У нее неожиданно случилась любовь. В свои шестьдесят девять лет она завела полюбовника из Котова – Ваську Михея, алкаша, присосавшегося скорее к ее пенсии, чем к ее прелестям. Михей гулял уже второй год, сбежал из города от зудящей и тяжелозадой жены и слонялся от бабы к бабе, ночевал по баням и сараям, где придется, пока не набрел на любвеобильную Тасю. Пили теперь на троих. Сталёк с Михеем бегали за водкой, иногда с ними гордо вышагивала Таисия. Встречаясь взглядом с Мальцовым, она подчеркнуто высоко поднимала голову, отвечая на его приветствие почти королевским кивком. Он подглядел: думая, что Мальцов ее уже не видит, Таисия сплюнула по-зэковски через губу, видимо, выражая так свое к нему презрение. Пьяная, она теперь красовалась: нацепив парик и выкрасив губы, выходила с хахалем на божий свет, на лавочку под своим окном. Михей обычно засыпал, прислонившись к ее плечу, или сидел как истукан, выпучив глаза, никак не реагируя на то, что трещала ему в ухо Таисия. В конце концов Сталёк, подозревая, что они тайком пьют в два горла, уволакивал их в дом, попутно дав матери затрещину-другую.

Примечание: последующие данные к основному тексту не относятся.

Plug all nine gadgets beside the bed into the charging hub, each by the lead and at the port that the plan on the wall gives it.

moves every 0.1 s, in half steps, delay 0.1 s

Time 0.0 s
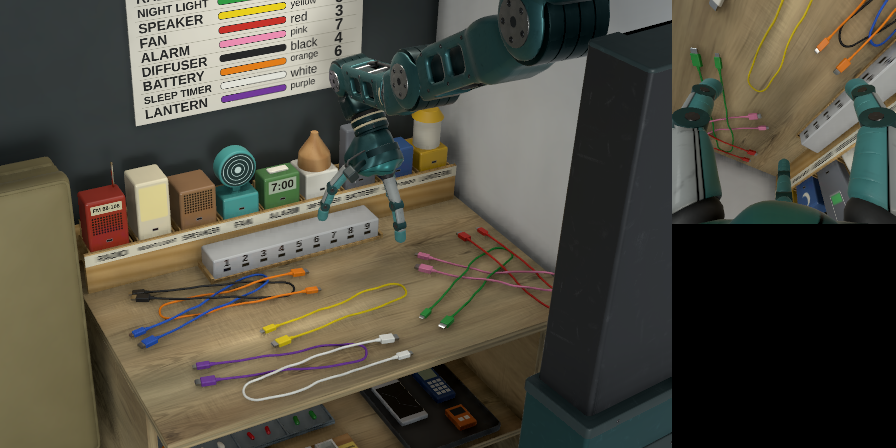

Сын, как ни странно, такой разудалой свою мать стеснялся. Зашел как-то к Мальцову, тихонько постучал в дверь, попросил разрешения войти:
– Я за сигареткой, дай покурить, всё подмели, гады.
Мальцов выделил ему три примины из специально купленной для него пачки.
– Бесстыжая бабка, ошалела вконец, спит с ним, представляешь? В ее-то годы. Уеду, Иван, в город, буду работу искать. Ты же знаешь, я не деревня – я городской.
Семь лет назад жена выгнала его из дома, пообещав посадить. Он сбежал к вышедшей из лагеря матери и больше ни дня не работал.
– Прости, не могу с ними, не могу, стыдно перед людьми, понимаешь?
– Понимаю, – кивнул Мальцов, указывая на дверь.
Сталёк поднялся со стула, мотнул головой и направился к выходу. Грязный, обросший, как лесовик, у которого щеки поросли засохшей сосновой хвоей.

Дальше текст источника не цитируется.